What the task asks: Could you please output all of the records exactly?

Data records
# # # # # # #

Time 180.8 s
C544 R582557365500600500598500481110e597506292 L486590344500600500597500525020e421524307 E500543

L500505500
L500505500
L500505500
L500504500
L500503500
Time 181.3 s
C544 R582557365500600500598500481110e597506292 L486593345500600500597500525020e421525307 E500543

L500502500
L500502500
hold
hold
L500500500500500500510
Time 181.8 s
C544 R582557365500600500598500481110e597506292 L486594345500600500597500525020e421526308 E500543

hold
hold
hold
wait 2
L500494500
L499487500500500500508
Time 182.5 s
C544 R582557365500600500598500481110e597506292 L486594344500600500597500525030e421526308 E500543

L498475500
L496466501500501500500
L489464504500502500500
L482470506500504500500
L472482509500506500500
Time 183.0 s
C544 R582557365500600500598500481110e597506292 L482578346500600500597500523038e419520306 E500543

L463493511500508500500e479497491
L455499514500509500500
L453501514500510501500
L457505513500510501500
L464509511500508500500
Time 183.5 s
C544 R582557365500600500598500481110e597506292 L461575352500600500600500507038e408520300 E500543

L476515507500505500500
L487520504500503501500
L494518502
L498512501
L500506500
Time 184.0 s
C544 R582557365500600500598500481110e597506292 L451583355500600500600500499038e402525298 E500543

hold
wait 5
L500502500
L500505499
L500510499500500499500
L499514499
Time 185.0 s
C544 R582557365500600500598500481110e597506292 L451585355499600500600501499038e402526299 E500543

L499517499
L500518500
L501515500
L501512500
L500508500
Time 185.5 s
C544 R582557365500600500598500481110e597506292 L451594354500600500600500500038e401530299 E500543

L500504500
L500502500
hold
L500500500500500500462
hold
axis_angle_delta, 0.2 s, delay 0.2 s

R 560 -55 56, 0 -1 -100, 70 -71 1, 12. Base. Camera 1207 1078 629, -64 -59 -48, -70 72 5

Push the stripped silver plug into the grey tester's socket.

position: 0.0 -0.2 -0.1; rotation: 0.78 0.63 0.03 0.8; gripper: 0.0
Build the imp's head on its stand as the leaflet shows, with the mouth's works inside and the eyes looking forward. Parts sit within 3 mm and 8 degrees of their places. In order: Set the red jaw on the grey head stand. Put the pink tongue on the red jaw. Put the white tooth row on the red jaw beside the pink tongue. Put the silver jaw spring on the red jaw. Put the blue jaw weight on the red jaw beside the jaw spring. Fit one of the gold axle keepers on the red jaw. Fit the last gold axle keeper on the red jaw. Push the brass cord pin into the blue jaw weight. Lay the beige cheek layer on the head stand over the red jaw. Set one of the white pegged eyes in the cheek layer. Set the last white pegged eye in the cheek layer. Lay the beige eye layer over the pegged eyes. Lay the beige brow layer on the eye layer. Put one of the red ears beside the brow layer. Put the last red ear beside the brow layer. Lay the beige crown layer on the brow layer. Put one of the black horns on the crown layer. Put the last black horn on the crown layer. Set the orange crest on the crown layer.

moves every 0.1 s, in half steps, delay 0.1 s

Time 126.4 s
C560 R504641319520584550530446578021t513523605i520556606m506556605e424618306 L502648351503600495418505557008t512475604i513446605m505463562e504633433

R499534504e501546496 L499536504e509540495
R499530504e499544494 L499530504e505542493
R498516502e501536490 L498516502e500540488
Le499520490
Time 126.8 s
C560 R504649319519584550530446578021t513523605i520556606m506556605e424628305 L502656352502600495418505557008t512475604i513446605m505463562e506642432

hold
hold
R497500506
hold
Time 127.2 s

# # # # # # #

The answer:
Time 180.8 s
C544 R582557365500600500598500481110e597506292 L486590344500600500597500525020e421524307 E500543

L500505500
L500505500
L500505500
L500504500
L500503500
Time 181.3 s
C544 R582557365500600500598500481110e597506292 L486593345500600500597500525020e421525307 E500543

L500502500
L500502500
hold
hold
L500500500500500500510
Time 181.8 s
C544 R582557365500600500598500481110e597506292 L486594345500600500597500525020e421526308 E500543

hold
hold
hold
wait 2
L500494500
L499487500500500500508
Time 182.5 s
C544 R582557365500600500598500481110e597506292 L486594344500600500597500525030e421526308 E500543

L498475500
L496466501500501500500
L489464504500502500500
L482470506500504500500
L472482509500506500500
Time 183.0 s
C544 R582557365500600500598500481110e597506292 L482578346500600500597500523038e419520306 E500543

L463493511500508500500e479497491
L455499514500509500500
L453501514500510501500
L457505513500510501500
L464509511500508500500
Time 183.5 s
C544 R582557365500600500598500481110e597506292 L461575352500600500600500507038e408520300 E500543

L476515507500505500500
L487520504500503501500
L494518502
L498512501
L500506500
Time 184.0 s
C544 R582557365500600500598500481110e597506292 L451583355500600500600500499038e402525298 E500543

hold
wait 5
L500502500
L500505499
L500510499500500499500
L499514499
Time 185.0 s
C544 R582557365500600500598500481110e597506292 L451585355499600500600501499038e402526299 E500543

L499517499
L500518500
L501515500
L501512500
L500508500
Time 185.5 s
C544 R582557365500600500598500481110e597506292 L451594354500600500600500500038e401530299 E500543

L500504500
L500502500
hold
L500500500500500500462
hold
axis_angle_delta, 0.2 s, delay 0.2 s

R 560 -55 56, 0 -1 -100, 70 -71 1, 12. Base. Camera 1207 1078 629, -64 -59 -48, -70 72 5

Push the stripped silver plug into the grey tester's socket.

position: 0.0 -0.2 -0.1; rotation: 0.78 0.63 0.03 0.8; gripper: 0.0
Build the imp's head on its stand as the leaflet shows, with the mouth's works inside and the eyes looking forward. Parts sit within 3 mm and 8 degrees of their places. In order: Set the red jaw on the grey head stand. Put the pink tongue on the red jaw. Put the white tooth row on the red jaw beside the pink tongue. Put the silver jaw spring on the red jaw. Put the blue jaw weight on the red jaw beside the jaw spring. Fit one of the gold axle keepers on the red jaw. Fit the last gold axle keeper on the red jaw. Push the brass cord pin into the blue jaw weight. Lay the beige cheek layer on the head stand over the red jaw. Set one of the white pegged eyes in the cheek layer. Set the last white pegged eye in the cheek layer. Lay the beige eye layer over the pegged eyes. Lay the beige brow layer on the eye layer. Put one of the red ears beside the brow layer. Put the last red ear beside the brow layer. Lay the beige crown layer on the brow layer. Put one of the black horns on the crown layer. Put the last black horn on the crown layer. Set the orange crest on the crown layer.

moves every 0.1 s, in half steps, delay 0.1 s

Time 126.4 s
C560 R504641319520584550530446578021t513523605i520556606m506556605e424618306 L502648351503600495418505557008t512475604i513446605m505463562e504633433

R499534504e501546496 L499536504e509540495
R499530504e499544494 L499530504e505542493
R498516502e501536490 L498516502e500540488
Le499520490
Time 126.8 s
C560 R504649319519584550530446578021t513523605i520556606m506556605e424628305 L502656352502600495418505557008t512475604i513446605m505463562e506642432

hold
hold
R497500506
hold
Time 127.2 s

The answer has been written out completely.